I have a very large code that sets up and iteratively solves a system of non-linear partial differential equation, written in fortran. I need all variables to be double precision. In the additional module that I have written for the code, I declare all variables as the double precision type, but my module still uses variables from the old source code that are declared as type real. So my question is, what happens when a single-precision variable is multiplied by a double precision variable in fortran? Is the result double precision if the variable used to store the value is declared as double precision? And what if a double precision value is multiplied by a constant without the "D0" at the end? Can I just set a compiler option in Intel 11.1 to make all real/double precision/constants of double precision?
So my question is, what happens when a single-precision variable is multiplied by a double precision variable in fortran? The single precision is promote to double precision and the operation is done in double precision.
Is the result double precision if the variable used to store the value is declared as double precision? Not necessarily. The right-hand side is an expression that doesn't "know" about the precision of the variable on the left hand side, in to which it will be stored. If you have Double = SingleA * SingleB (using names to indicate the types), the calculation will be performed in single precision, then converted to double for storage. This will NOT gain extra precision for the calculation!
And what if a double precision value is multiplied by a constant without the "D0" at the end? This is just like the first question, the constant will be promoted to double precision and the calculation done in double precision. However, the constant is still single precision and even if you wrote down many digits as for a double-precision constant, the internal storage is single precision and cannot represent that accuracy. For example, DoubleVar * 3.14159265359 will be calculated in double precision, but will be something approximating DoubleVar * 3.14159 done in double precision.
If you want to have the compiler retain many digits in a constant, you must specific the precision of a constant. The Fortran 90 way to do this is to define your own real type with whatever precision that you need, e.g., to require at least 14 decimal digits:
integer, parameter :: DoubleReal_K = selected_real_kind (14)
real (DoubleReal_K) :: A
A = 5.0_DoubleReal_K
A = A * 3.14159265359_DoubleReal_K
The Fortran standard is very specific about this; other languages are like this, too, and it's really what you'd expect. If an expression contains an operation on two floating-point variables of different precisions, then the expression is of the type of the higher-precision operand. eg,
(real variable) + (double variable) -> (double)
(double variable)*(real variable) -> (double)
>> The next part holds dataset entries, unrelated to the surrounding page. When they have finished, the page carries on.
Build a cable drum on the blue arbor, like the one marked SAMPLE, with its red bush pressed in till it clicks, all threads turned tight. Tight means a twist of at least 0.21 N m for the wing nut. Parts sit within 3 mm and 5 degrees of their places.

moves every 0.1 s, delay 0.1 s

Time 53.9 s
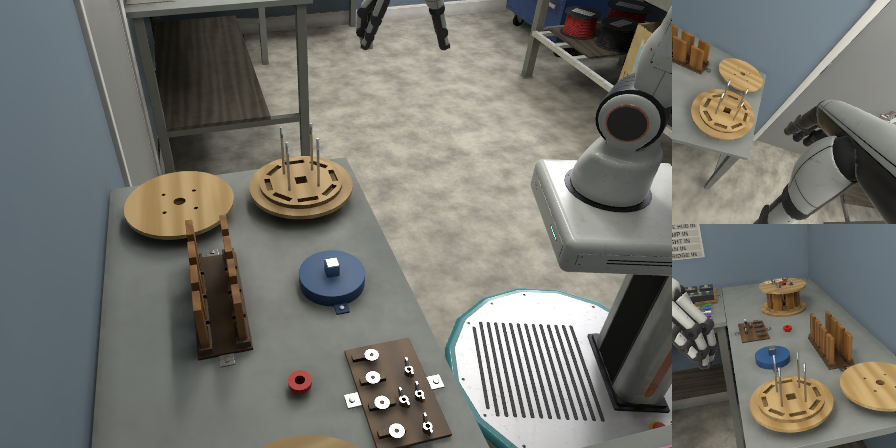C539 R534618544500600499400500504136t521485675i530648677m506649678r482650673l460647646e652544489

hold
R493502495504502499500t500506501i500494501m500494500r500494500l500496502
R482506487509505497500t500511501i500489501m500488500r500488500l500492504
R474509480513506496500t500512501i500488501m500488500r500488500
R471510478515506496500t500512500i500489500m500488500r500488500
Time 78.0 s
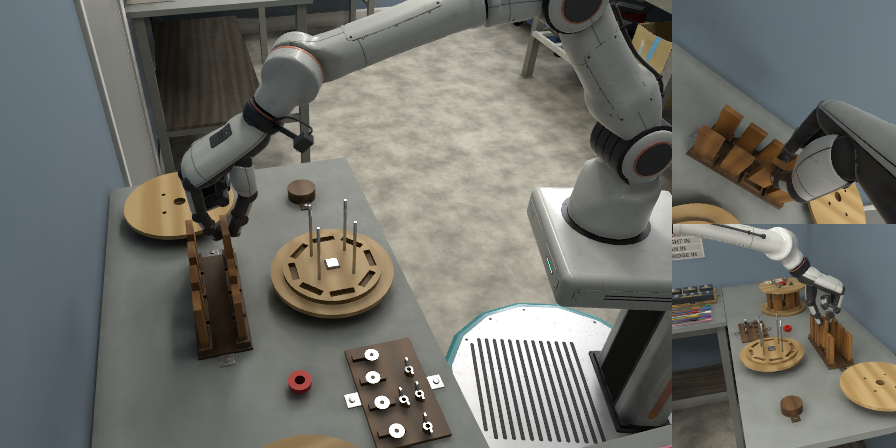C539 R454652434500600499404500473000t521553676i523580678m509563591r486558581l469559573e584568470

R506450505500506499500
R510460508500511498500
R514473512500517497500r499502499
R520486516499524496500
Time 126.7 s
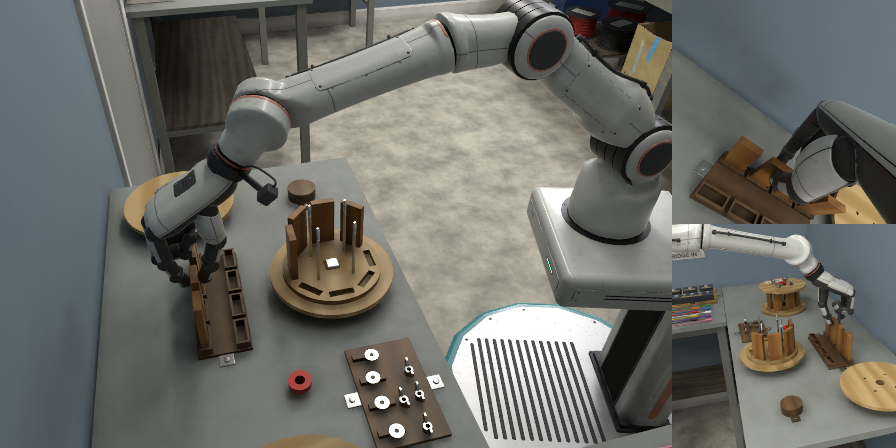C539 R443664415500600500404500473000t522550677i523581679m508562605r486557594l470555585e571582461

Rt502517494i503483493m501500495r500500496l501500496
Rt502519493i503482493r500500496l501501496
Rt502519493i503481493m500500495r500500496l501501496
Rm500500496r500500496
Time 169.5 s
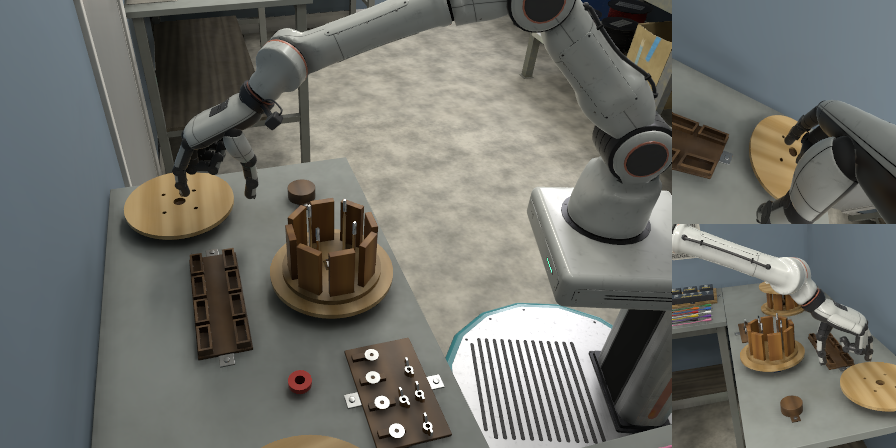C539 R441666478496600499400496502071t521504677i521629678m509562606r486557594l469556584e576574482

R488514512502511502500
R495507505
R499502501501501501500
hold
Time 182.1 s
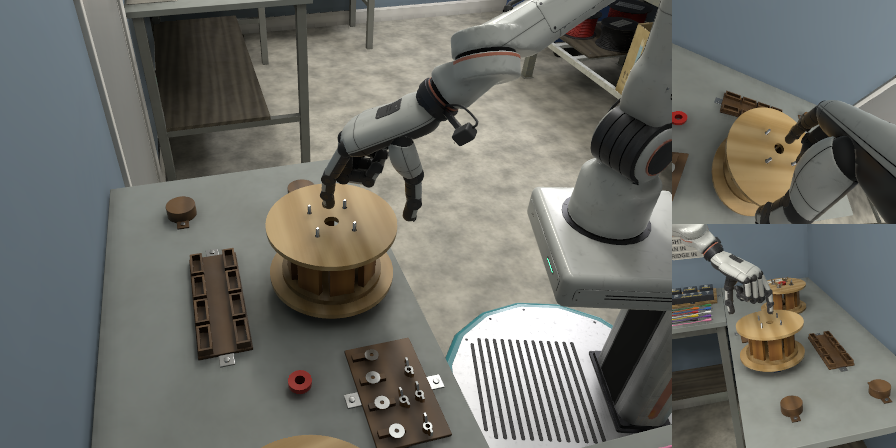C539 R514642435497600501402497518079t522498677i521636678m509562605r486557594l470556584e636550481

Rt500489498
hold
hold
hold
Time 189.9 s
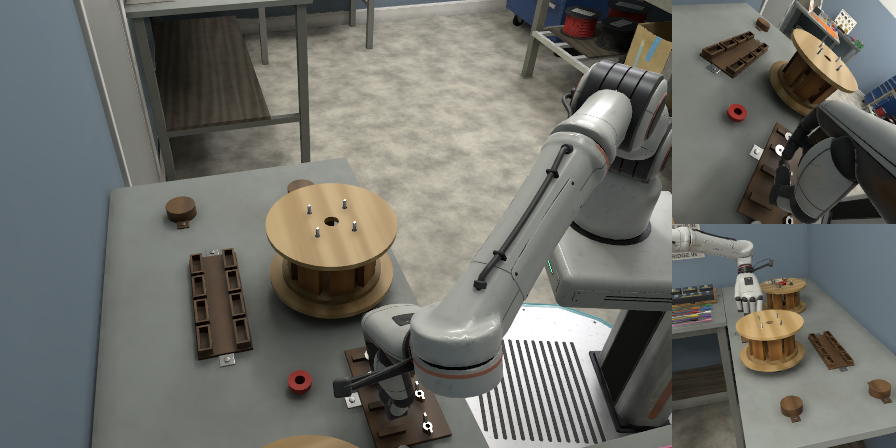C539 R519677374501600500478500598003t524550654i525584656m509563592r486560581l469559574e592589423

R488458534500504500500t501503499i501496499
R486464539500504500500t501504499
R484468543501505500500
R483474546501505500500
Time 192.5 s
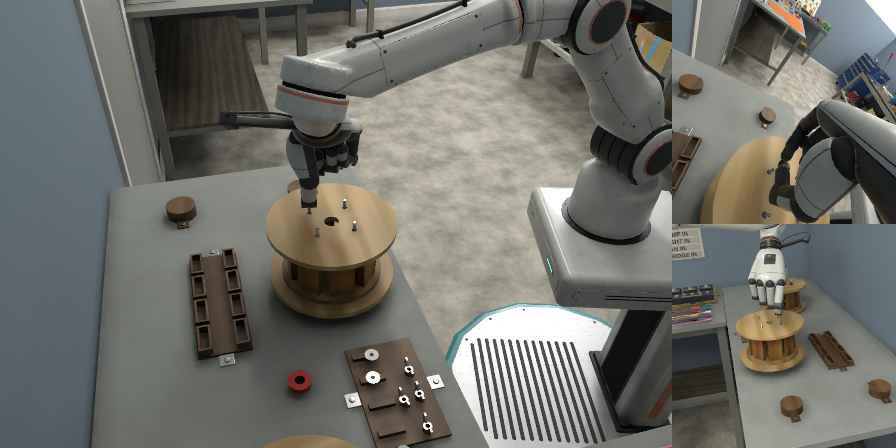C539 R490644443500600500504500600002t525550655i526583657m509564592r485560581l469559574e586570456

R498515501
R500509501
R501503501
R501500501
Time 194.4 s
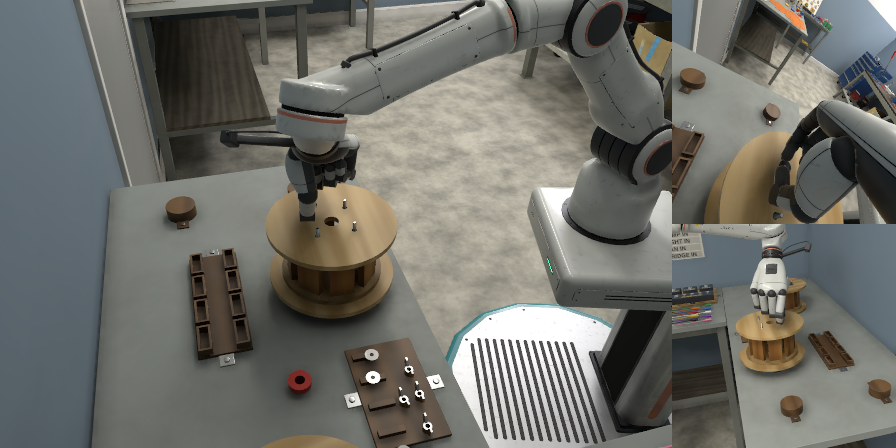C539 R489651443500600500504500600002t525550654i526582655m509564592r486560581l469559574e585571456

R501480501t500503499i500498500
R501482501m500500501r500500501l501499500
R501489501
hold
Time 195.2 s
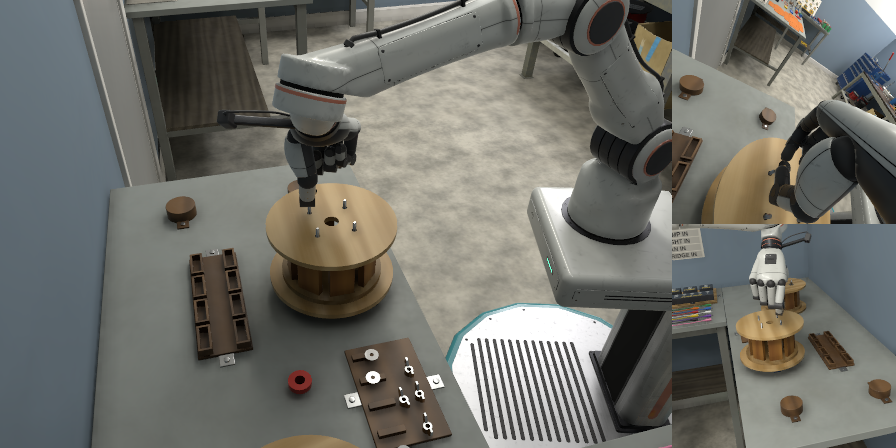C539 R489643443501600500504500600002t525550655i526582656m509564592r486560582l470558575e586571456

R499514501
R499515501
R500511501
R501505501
(double variable)*(real constant) -> (double)
etc.
Now, if you are storing the result in a lower-precision floating point variable, it'll get down-converted again. But if you are storing it in a variable of the higher precision, it'll maintain it's precision.
If there's any cases where you're concerned that a single-precision floating point variable is causing a problem, you can force it to be converted to double precision
using the DBLE() intrinsic:
DBLE(real variable) -> double
If you write numbers in the form 0.1D0 it will treat it as double precision number, otherwise if you write 0.1, the precision will be lost in the conversion.
Here is an example:
program main
implicit none
real(8) a,b,c
a=0.2D0
b=0.2
c=0.1*a
print *,a,b,c
end program
When compiled with
ifort main.f90
I get results:
0.200000000000000 0.200000002980232 2.000000029802322E-002
When compiled with
ifort -r8 main.f90
I get results:
0.200000000000000 0.200000000000000 2.000000000000000E-002
If you use the IBM XLF compiler, the equivalence is
xlf -qautodbl=dbl4 main.f90
Jonathan Dursi's answer is correct - the other part of your question was if there was a way to make all real variables double precision.
You can accomplish this with the ifort compiler by using the -i8 (for integers) and -r8 (for reals) options. I'm not sure if there is a way to force the compiler to interpret literals as double-precision without specifying them as such (e.g. by changing 3.14159265359 to 3.14159265359D0) - we ran into this issue a while back.